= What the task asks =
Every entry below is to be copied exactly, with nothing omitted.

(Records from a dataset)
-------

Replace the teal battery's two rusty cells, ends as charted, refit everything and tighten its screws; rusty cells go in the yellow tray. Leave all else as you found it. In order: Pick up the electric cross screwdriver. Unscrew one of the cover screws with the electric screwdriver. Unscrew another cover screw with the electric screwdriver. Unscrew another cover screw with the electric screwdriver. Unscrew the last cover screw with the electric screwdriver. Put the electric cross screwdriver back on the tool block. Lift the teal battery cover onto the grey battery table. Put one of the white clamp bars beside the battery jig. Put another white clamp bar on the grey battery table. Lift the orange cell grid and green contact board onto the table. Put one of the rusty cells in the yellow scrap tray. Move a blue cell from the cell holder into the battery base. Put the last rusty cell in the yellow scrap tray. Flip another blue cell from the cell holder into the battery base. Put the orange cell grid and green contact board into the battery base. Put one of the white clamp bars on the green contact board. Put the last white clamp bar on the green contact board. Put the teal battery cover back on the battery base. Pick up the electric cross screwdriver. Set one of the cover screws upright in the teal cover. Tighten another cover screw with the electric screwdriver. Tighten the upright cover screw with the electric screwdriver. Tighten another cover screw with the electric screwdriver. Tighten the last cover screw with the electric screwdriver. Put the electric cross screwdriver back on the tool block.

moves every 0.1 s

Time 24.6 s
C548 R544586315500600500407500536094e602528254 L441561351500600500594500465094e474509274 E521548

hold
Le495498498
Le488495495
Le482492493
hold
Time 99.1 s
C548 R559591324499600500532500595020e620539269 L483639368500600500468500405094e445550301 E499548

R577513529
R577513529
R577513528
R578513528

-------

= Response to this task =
Replace the teal battery's two rusty cells, ends as charted, refit everything and tighten its screws; rusty cells go in the yellow tray. Leave all else as you found it. In order: Pick up the electric cross screwdriver. Unscrew one of the cover screws with the electric screwdriver. Unscrew another cover screw with the electric screwdriver. Unscrew another cover screw with the electric screwdriver. Unscrew the last cover screw with the electric screwdriver. Put the electric cross screwdriver back on the tool block. Lift the teal battery cover onto the grey battery table. Put one of the white clamp bars beside the battery jig. Put another white clamp bar on the grey battery table. Lift the orange cell grid and green contact board onto the table. Put one of the rusty cells in the yellow scrap tray. Move a blue cell from the cell holder into the battery base. Put the last rusty cell in the yellow scrap tray. Flip another blue cell from the cell holder into the battery base. Put the orange cell grid and green contact board into the battery base. Put one of the white clamp bars on the green contact board. Put the last white clamp bar on the green contact board. Put the teal battery cover back on the battery base. Pick up the electric cross screwdriver. Set one of the cover screws upright in the teal cover. Tighten another cover screw with the electric screwdriver. Tighten the upright cover screw with the electric screwdriver. Tighten another cover screw with the electric screwdriver. Tighten the last cover screw with the electric screwdriver. Put the electric cross screwdriver back on the tool block.

moves every 0.1 s

Time 24.6 s
C548 R544586315500600500407500536094e602528254 L441561351500600500594500465094e474509274 E521548

hold
Le495498498
Le488495495
Le482492493
hold
Time 99.1 s
C548 R559591324499600500532500595020e620539269 L483639368500600500468500405094e445550301 E499548

R577513529
R577513529
R577513528
R578513528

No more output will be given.